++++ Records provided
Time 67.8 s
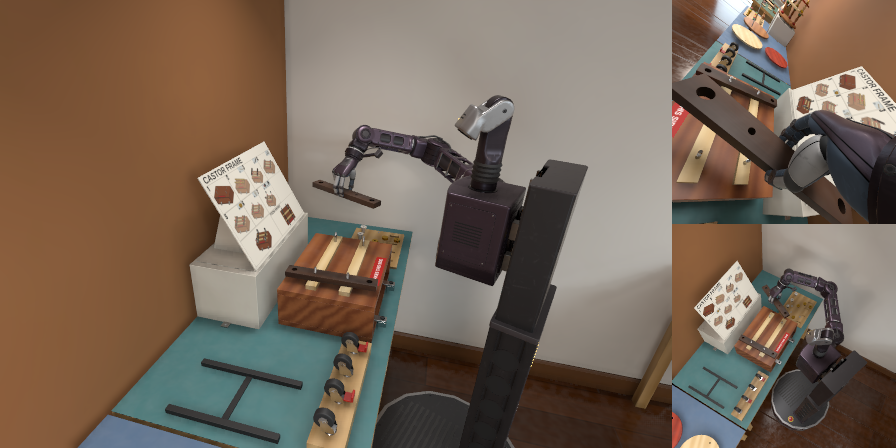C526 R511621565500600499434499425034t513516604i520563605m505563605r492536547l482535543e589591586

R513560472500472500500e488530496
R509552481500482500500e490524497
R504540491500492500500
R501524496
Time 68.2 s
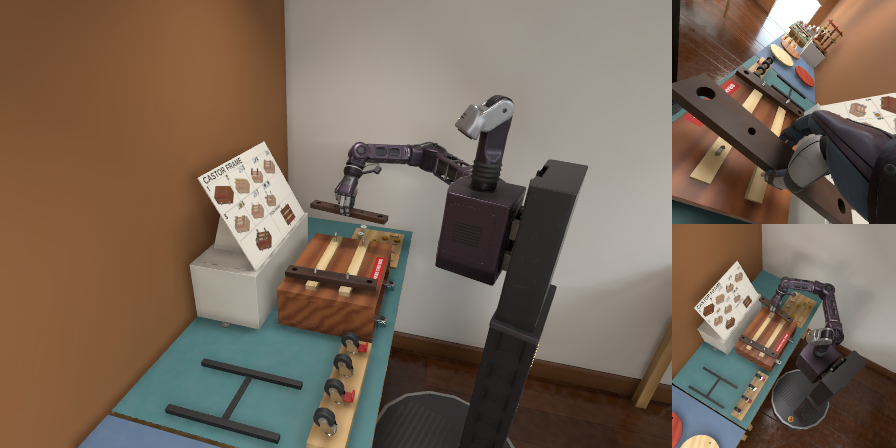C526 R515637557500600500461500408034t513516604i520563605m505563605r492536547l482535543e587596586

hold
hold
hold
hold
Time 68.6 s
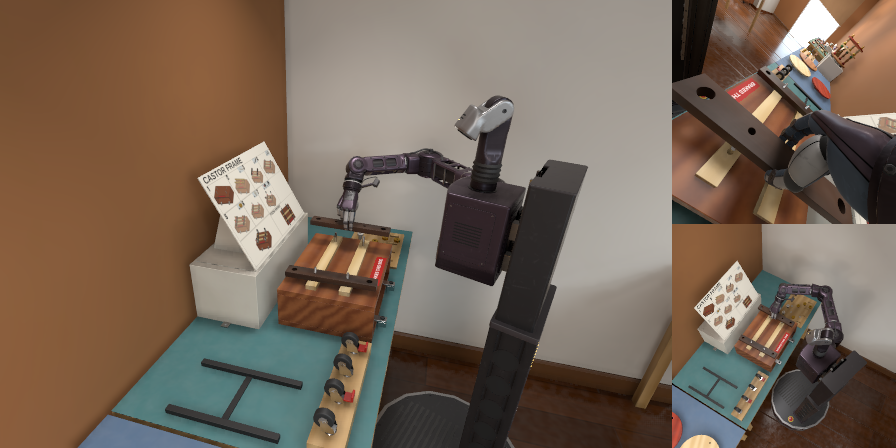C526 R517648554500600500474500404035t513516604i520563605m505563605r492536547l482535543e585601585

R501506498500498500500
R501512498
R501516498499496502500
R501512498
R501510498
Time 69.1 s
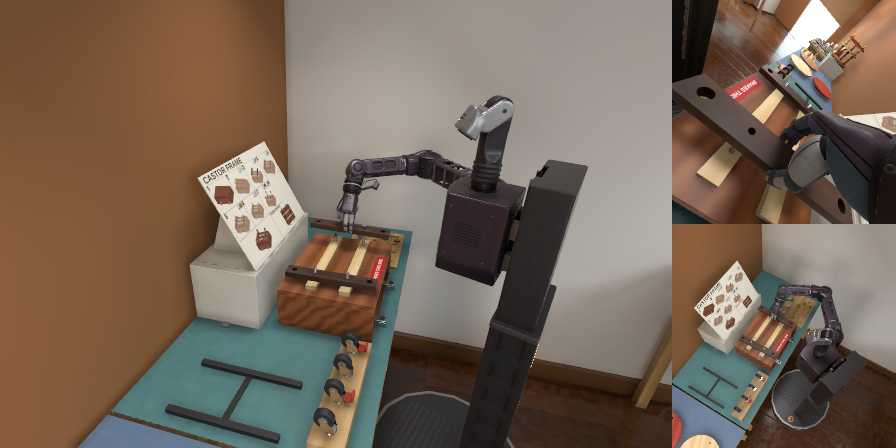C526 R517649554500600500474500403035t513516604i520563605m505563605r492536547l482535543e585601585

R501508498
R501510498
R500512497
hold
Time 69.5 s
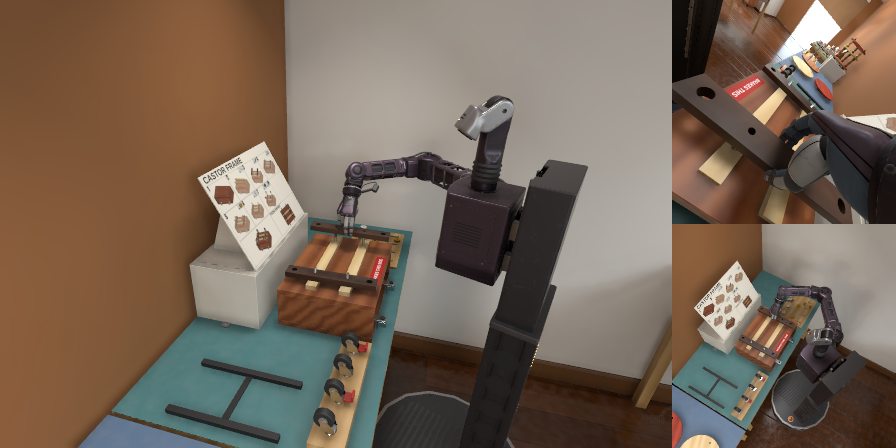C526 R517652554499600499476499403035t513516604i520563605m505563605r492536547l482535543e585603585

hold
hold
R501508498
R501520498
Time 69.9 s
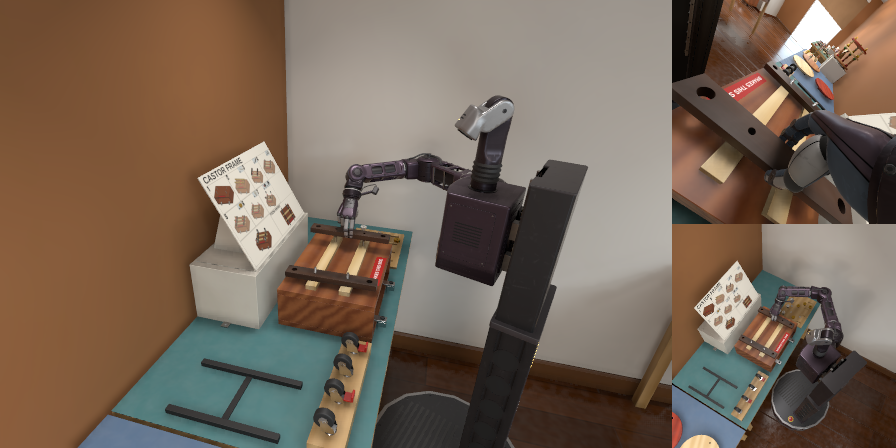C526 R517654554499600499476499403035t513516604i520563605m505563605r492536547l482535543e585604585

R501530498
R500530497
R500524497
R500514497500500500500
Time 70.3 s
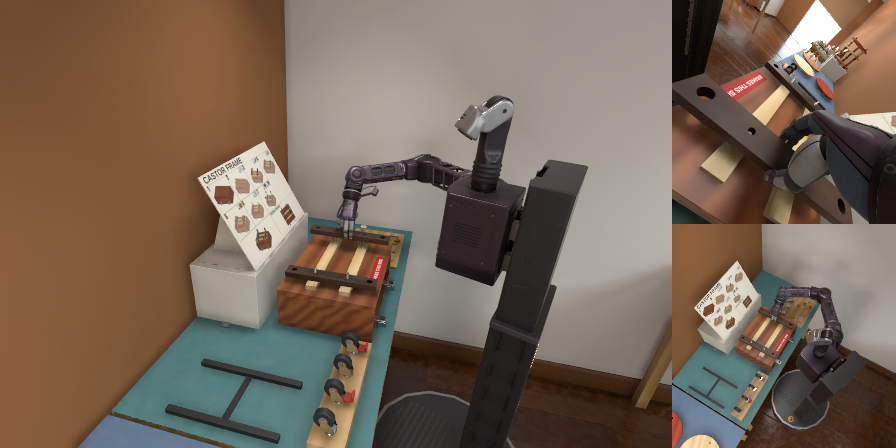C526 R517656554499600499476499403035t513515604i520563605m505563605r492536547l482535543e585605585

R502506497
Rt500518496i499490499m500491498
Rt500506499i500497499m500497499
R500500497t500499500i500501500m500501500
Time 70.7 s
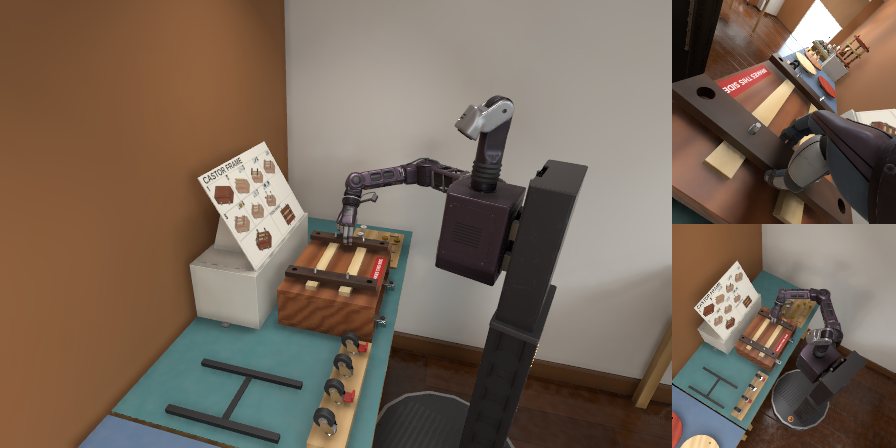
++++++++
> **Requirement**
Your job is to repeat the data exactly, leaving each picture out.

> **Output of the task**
Time 67.8 s
C526 R511621565500600499434499425034t513516604i520563605m505563605r492536547l482535543e589591586

R513560472500472500500e488530496
R509552481500482500500e490524497
R504540491500492500500
R501524496
Time 68.2 s
C526 R515637557500600500461500408034t513516604i520563605m505563605r492536547l482535543e587596586

hold
hold
hold
hold
Time 68.6 s
C526 R517648554500600500474500404035t513516604i520563605m505563605r492536547l482535543e585601585

R501506498500498500500
R501512498
R501516498499496502500
R501512498
R501510498
Time 69.1 s
C526 R517649554500600500474500403035t513516604i520563605m505563605r492536547l482535543e585601585

R501508498
R501510498
R500512497
hold
Time 69.5 s
C526 R517652554499600499476499403035t513516604i520563605m505563605r492536547l482535543e585603585

hold
hold
R501508498
R501520498
Time 69.9 s
C526 R517654554499600499476499403035t513516604i520563605m505563605r492536547l482535543e585604585

R501530498
R500530497
R500524497
R500514497500500500500
Time 70.3 s
C526 R517656554499600499476499403035t513515604i520563605m505563605r492536547l482535543e585605585

R502506497
Rt500518496i499490499m500491498
Rt500506499i500497499m500497499
R500500497t500499500i500501500m500501500
Time 70.7 s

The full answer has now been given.